In dieser endgültigen Evolutionsstufe leistet der Motor in der Straßenversion 235 Kat-PS. Die Rennversion verfügte über eine Leistung von mehr als 370 PS.

Diese Spitzenmodelle des W201 verfügten somit über noch einmal deutlich mehr Leistung als mein selbst erfahrenes Sportmodell 2,3-16. Dessen Leistung mich bereits damals immer wieder aufs Neue überzeugte. Nächtlich, freudvolle Autobahntouren und Genießerrunden auf heimischen Landstraßen erwecken noch heute niemals verblassende Erinnerungen.

 

Optische Auffälligkeit unbedingt erwünscht

Um dem Betrachter seine Sportlichkeit unmissverständlich zu verdeutlichen, verpassten die Entwickler des Mercedes 190E 2,5-16 EVO ihrem Schützling auch das nötige Äußere:

Die Karosserie wurde um 45 mm tiefer gelegt und das Fahrwerk straffer abgestimmt. Dazu erhielten die Fahrzeuge einen tiefer und steiler herunter gezogenen Frontspoiler und die vergrößerten Radhausausschnitte mit entsprechenden Verbreiterungen.

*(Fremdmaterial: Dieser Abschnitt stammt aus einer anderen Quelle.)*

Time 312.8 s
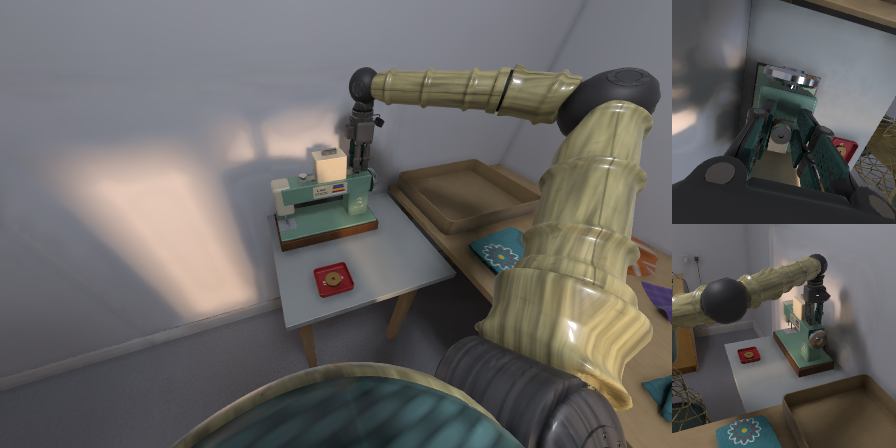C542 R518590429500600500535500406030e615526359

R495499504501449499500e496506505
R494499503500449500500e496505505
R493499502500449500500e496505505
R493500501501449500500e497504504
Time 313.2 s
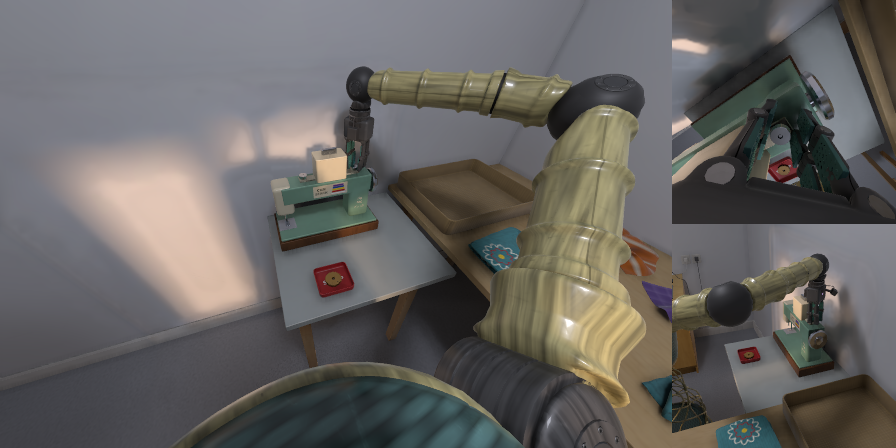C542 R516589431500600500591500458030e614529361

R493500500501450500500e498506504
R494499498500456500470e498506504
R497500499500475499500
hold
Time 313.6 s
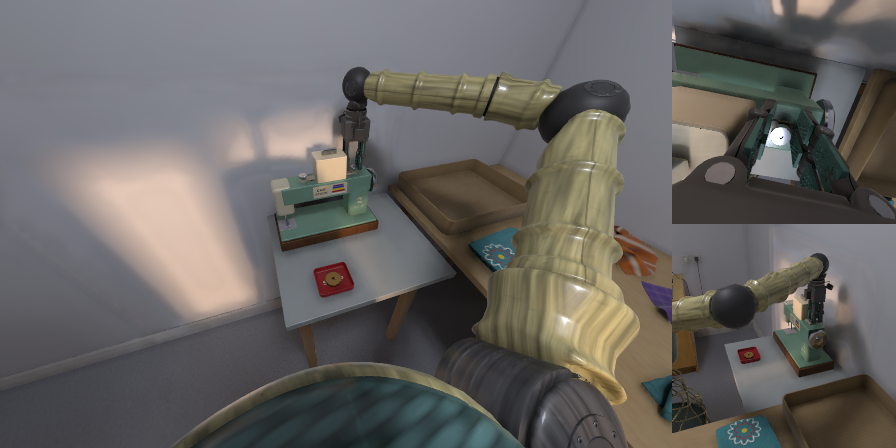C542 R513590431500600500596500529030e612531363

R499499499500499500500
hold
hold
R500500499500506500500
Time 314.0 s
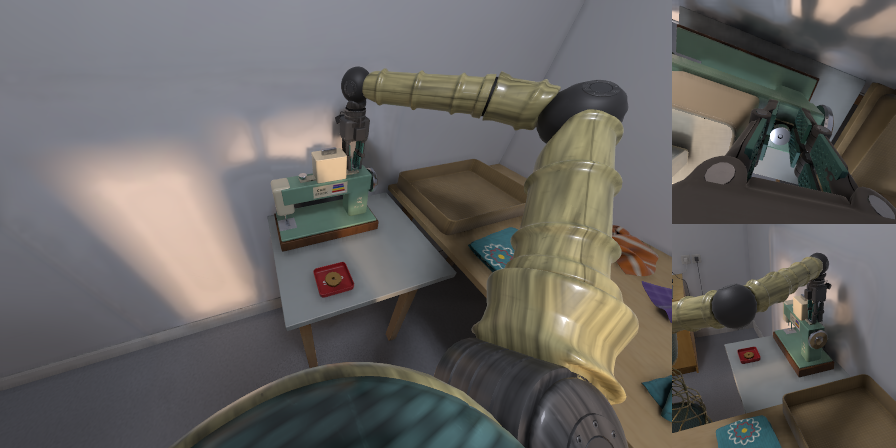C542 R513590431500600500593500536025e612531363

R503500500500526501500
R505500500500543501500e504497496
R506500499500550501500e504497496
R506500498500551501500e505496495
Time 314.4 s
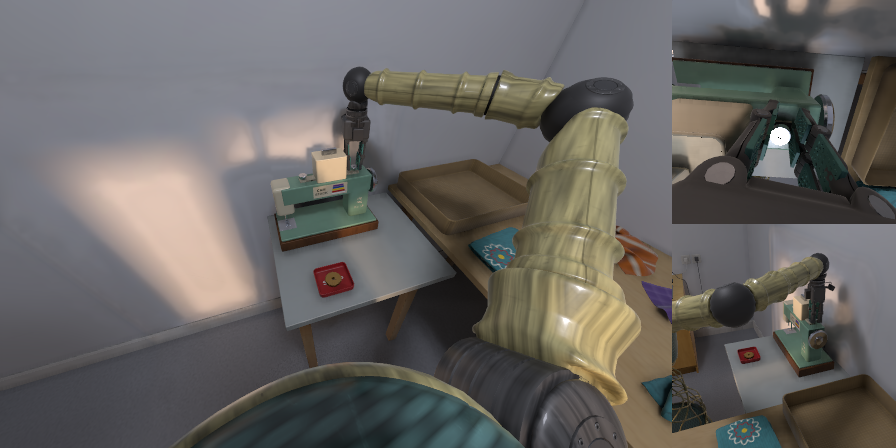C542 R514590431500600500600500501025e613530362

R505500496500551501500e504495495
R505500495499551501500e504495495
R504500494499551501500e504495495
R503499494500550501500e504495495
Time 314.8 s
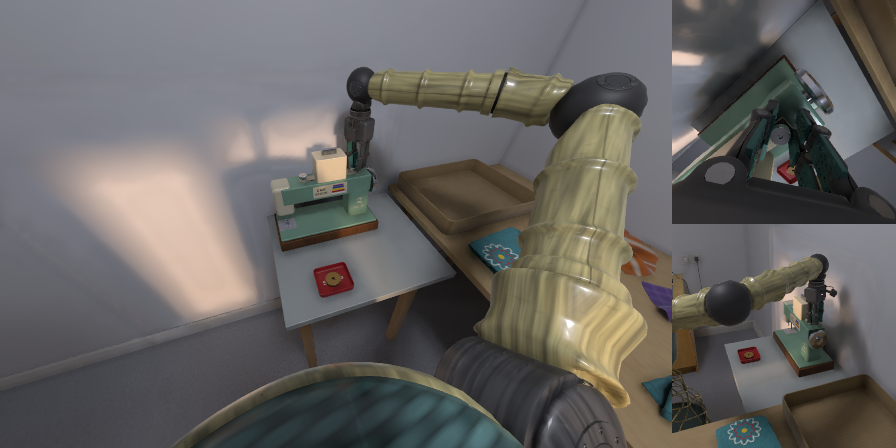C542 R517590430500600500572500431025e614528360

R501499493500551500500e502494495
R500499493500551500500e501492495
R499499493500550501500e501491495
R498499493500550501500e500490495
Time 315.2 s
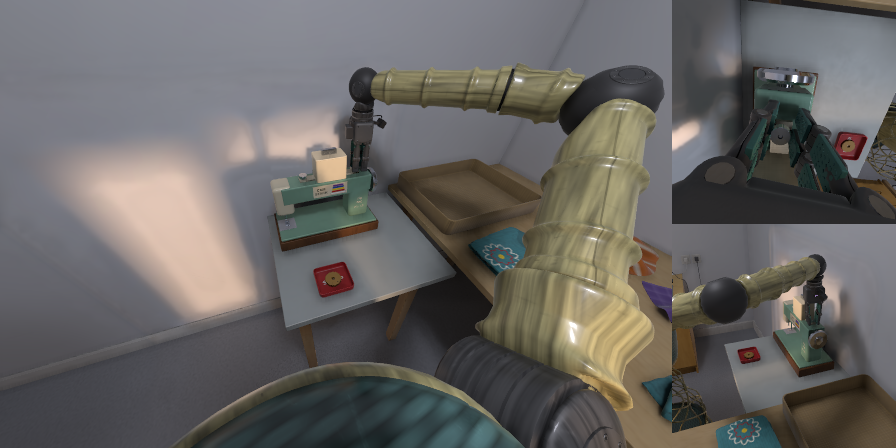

Natürlich dienten diese Maßnahmen nicht nur dem Zweck, die Blicke auf sich zu ziehen. Die Aerodynamik war der maßgebliche Grund für die aufwändigen Maßnahmen. So verringerte der großzügig dimensionierte und zudem verstellbare Heckflügel den Abtrieb an der Hinterachse und sorgte zudem für den nötigen Anpressdruck bei hohen Geschwindigkeiten.

 

DTM Erfolge in den 1990er Jahren

Nicht nur DTM-Fans erinnern sich an die großen Rennerfolge zu Beginn der 1990er Jahre. Im Jahre 1992 gewann Mercedes mit dem 190E 2,5-16 EVO II von 24 Rennen allein 16. Am Steuer saßen Piloten wie Klaus Ludwig, Ellen Lohr, Roland Asch, Bernd Schneider und Keke Rosberg. In der damaligen Markenwertung ließ Mercedes seinen Kontrahenten BMW mit einem Abstand von 100 Punkten hinter sich.

 

Die neu entdeckte Sportlichkeit

Natürlich trugen die Rennerfolge ihren Teil zu dem Erfolg des ersten wirklich sportlichen Mercedes bei. Insgesamt betrachtet, machte es aber die gekonnt in Szene gesetzte Mischung aller Eigenschaften dieser Fahrzeuge aus. Ein Mercedes, mit Tugenden wie Solidität und Wertbeständigkeit versehen, wurde somit zum Erfolg geführt. Technisch anspruchsvoll und in dieser Disziplin vorreitend wie eigentlich alle Mercedes der Firmengeschichte.

Gerade die 16-Ventil Modelle des 190er ließen zu, dass die Stuttgarter Nobelmarke auch von der sportlichen Seite her betrachtet wurde und bis heute wird.

 

Erinnerungen bleiben – geprägt von perfekten Momenten mit einem besonderen Automobil

Mit Autos ist es manchmal wie mit Menschen. Den Besonderen begegnet man wahrscheinlich nur einmal im Leben. Im Falle des 190E 2,3-16 entwickelte sich für mich Anfangs der Eindruck von den Sportkarositzen fast schon zangenartig eingebettet worden zu sein. Oder dass ich durch den damals neuartigen Hub-Scheibenwischer den Regen anders wahrnahm.

Die Leistung dieses Fahrzeuges im Sportdress ließen mich oft voller Vorfreude auf die Dunkelheit warten. Aber genau derartige Augenblicke waren die perfekten Momente.

Momente, die dieses Auto zu dem erwähnten, Besonderen machten.

Mercedes-Benz 190er-Modellreihe

Dennoch können diese Zeilen nicht ansatzweise das wiedergeben, was ich damals durch den sportlich ausgerichteten Baby-Benz gefühlt und erlebt habe.

Für den Autohersteller Mercedes läutete dieses Modell eine Zeitenwende ein. Es setzte ein Zeichen, welches die Freunde anderer Marken aufsehen ließ. Sie richteten plötzlich den Blick auf dieses Modell.